Stadtgesicht: Ein echter Franzose
Pierre Congard verliebte sich über Belfast nach Schwerin
Schwerin • Natürlich beginnt das Gespräch am flackernden Kamin mit einem Calvados, serviert in bunten Keramikstampern. Es ist 9 Uhr und Pierre Joel Congard singt mit tiefer Stimme französische Chansons, während er den Apfelschnaps eingießt. Für den 56-jährigen, vollbärtigen Bretonen ist mit der Geburt seiner Kinder das Heimweh fast weg. Schwerin ist seine Heimat geworden.
Begeistert spricht Pierre Congard von den Menschen in Mecklenburg. „Wenn man sie erstmal kennengelernt hat, ist das sehr herzlich“, sagt er. Doch bis dahin dauert es. Auf seinem Fahrrad grüßt der Franzose gern die Vorbeigehenden, hält an für ein Schwätzchen und ist in landestypischer Art höflich und zuvorkommend. „Es ist schade, dass sich die Menschen hier manchmal einfach nicht trauen, gleich aufeinander zuzugehen.
Diese Mentalität kennt er aus seiner Heimatstadt Brest nicht. Doch das Lebensgefühl, immer gern am Wasser zu sein, hat er von dort mitgebracht. Dabei führte sein Weg eher über Umwege nach Schwerin. Nach dem Abitur ging der sportbegeisterte Freizeitboxer nach Oregon bei Portland, lernt das amerikanische Englisch dabei und lässt sich von seinem Gastvater zum Ringen überreden. Er mag Kampfsportarten, vor allem aber Aikido, weil es Disziplin, Körperbeherrschung und einen wachen Geist erfordert.
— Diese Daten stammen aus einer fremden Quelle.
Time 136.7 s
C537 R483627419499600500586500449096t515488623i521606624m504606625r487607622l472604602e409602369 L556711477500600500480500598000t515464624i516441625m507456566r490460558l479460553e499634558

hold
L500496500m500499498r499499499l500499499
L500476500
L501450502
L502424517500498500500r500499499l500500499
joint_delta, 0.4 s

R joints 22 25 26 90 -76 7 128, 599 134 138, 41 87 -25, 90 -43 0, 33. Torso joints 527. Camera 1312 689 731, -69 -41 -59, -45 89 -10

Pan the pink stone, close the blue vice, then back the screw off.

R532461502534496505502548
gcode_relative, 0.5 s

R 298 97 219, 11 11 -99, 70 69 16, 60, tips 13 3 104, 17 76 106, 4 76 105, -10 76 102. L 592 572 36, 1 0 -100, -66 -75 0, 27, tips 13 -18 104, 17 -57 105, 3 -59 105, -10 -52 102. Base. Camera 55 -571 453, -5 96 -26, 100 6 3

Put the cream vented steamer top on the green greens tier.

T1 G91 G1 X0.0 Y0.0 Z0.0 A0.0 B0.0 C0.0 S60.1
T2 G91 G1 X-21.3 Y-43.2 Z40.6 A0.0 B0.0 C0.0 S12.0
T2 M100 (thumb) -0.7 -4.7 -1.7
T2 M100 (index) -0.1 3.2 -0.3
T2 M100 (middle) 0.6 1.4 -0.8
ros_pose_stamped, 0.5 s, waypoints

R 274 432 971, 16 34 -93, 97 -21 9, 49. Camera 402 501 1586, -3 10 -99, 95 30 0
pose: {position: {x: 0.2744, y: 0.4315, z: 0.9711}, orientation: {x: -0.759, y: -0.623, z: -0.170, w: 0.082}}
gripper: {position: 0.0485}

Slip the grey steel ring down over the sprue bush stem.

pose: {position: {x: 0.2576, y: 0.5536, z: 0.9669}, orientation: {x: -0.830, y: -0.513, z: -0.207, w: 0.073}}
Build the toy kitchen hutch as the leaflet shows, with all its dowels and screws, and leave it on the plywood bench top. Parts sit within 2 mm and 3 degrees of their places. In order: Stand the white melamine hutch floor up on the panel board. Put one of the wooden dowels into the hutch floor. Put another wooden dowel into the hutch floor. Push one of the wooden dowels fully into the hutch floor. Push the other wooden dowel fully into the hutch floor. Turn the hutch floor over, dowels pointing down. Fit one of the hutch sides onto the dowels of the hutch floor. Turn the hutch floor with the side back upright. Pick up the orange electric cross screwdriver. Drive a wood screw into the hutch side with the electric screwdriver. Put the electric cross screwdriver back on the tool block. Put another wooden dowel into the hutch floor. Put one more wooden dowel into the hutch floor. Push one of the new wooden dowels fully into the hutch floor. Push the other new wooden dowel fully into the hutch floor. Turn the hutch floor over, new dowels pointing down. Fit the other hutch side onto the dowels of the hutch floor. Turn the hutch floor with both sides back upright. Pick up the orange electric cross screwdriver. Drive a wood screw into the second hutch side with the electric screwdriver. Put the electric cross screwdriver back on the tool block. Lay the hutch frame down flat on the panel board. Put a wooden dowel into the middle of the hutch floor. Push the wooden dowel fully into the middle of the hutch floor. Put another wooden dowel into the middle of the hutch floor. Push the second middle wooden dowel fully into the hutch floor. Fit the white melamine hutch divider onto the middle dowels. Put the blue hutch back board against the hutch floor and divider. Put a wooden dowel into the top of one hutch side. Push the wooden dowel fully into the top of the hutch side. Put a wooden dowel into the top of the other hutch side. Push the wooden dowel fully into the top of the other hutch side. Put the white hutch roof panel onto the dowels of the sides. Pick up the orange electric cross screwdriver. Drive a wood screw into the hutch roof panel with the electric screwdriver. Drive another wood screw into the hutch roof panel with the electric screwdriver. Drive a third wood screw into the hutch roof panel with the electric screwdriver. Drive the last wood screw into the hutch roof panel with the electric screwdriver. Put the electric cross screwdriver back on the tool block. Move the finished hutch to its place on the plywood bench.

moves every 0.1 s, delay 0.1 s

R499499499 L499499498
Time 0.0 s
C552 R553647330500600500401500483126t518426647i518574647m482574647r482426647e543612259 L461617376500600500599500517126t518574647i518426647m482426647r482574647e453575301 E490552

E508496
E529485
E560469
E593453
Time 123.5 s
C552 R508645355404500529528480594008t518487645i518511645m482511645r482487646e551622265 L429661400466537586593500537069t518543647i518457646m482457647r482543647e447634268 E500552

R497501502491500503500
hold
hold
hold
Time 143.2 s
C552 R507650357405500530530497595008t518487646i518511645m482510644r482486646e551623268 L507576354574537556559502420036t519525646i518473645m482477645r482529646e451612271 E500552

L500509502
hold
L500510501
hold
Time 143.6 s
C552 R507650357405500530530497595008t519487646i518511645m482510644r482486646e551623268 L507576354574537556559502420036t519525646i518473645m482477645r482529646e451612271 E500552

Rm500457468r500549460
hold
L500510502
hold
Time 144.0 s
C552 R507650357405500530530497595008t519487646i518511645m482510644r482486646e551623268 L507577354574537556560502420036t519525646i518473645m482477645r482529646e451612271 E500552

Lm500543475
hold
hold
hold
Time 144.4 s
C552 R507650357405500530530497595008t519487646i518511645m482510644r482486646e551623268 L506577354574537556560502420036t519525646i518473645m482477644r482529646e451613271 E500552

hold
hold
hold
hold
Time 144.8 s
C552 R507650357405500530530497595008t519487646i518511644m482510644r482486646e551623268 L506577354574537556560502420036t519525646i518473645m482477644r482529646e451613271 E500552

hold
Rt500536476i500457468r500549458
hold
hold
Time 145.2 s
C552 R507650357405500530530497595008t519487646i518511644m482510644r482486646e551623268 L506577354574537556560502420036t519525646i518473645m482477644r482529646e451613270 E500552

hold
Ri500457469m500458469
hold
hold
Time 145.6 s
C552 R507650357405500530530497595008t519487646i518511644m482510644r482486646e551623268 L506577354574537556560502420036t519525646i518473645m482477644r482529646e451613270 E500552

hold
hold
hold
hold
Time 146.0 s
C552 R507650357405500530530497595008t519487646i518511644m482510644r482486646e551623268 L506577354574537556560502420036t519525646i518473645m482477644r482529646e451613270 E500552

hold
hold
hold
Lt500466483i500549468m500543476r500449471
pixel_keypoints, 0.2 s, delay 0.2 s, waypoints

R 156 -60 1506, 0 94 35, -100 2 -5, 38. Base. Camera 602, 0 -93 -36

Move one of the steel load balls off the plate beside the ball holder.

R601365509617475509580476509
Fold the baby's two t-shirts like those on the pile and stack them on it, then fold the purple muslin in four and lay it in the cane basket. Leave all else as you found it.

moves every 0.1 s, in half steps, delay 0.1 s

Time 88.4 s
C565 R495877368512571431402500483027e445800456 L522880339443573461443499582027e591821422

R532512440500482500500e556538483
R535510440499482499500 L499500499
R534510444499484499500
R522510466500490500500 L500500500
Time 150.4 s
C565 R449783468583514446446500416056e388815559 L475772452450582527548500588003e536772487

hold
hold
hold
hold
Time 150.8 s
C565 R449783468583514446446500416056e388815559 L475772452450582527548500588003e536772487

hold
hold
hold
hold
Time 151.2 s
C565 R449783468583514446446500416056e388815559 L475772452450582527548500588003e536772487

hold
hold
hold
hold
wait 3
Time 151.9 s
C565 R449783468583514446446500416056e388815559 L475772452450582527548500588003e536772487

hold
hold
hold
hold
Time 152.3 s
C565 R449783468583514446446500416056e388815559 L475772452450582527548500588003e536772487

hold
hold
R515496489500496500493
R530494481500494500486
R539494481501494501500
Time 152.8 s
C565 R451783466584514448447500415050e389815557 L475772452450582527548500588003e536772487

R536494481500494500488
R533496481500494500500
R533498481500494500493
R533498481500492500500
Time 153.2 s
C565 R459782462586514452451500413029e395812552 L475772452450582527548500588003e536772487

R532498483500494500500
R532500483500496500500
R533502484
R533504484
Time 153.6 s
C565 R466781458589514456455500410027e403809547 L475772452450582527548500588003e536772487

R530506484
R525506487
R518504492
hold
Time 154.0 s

Er kämpft gern und musste auch schon kämpfen, aber darum geht es letztlich nicht. Pierre ist ein Freigeist. So zieht er durch die Welt und singt in Belfast, während des Auslandssemesters, mit Freunden und Musikern in einem Pub französische und irische Lieder. Dabei verliebt er sich in Annette aus Bochum, die den urigen Barden erst für einen waschechten Iren hält. Sie entscheiden sich zunächst, dass jeder seinen Ausbildungsweg gehen sollte. Der führte auch über Oldenburg, wo Annette studiert und Pierre sogar als Tellerwäscher arbeitet. Erst als sie sich beruflich entscheiden müssen, treffen sie eine Abmachung. Wer zuerst bei einem interessanten Job angenommen wird, der bestimmt den neuen Wohnort. Annette wird angenommen. Als Lehrerin in Schwerin und Pierre folgt ihr und entdeckt Schwerin auf eine ganz besondere Weise. „Die Nähe zum Wasser, die Natur, das ist phantastisch. Aber zunächst fühlte ich mich sehr allein, weil es hier kaum Landsleute gab. Ich hatte es schwer, die Menschen wirklich kennen zu lernen.“
Das ändert sich, als der stolze Bretone in der VfL Sporthalle erste Aikido-Kurse gibt. „Bis dahin war diese Kampfsportart in Schwerin kaum bekannt“, stellt er fest. „Doch die Menschen, die zu mir kamen, waren begeistert.“ Viele Kinder trainieren heute täglich im Dojo von Pierre Congard in der Lübecker Straße. Etliche feste Freundschaften sind entstanden. Als Stadtführer zeigt er Touristen in englischer und französischer Sprache „seine“ Stadt. Und auch wenn ihm das Baguette hier nicht so schmeckt wie beim Bäcker in Brest, fühlt er sich nach der Geburt seiner Tochter (23) und seinem Sohn (15) in Schwerin richtig heimisch. Zweimal im Jahr besucht er seine Familie und Freunde in der Bretagne, redet dann über seine Leidenschaft zu alten Segelschiffen, geht schwimmen im Meer an der Küste von Plouguerneau und schaut dabei auf den höchsten Leuchtturm Europas. Die Lebensqualität in Schwerin will er aber nie wieder missen. Er liebt es, dreimal die Woche zum Boxtraining mit Olympiasieger Andreas Zülow zu gehen, trifft am Großen Moor zur Weinverkostung interessante Menschen oder trainiert hart für seinen 7. Dan.
Was er sich wünscht für 2020? Dass jeder jeden Tag ausgelassen das Leben genießt und dass Menschen aufeinander zugehen und Vielfalt zulassen.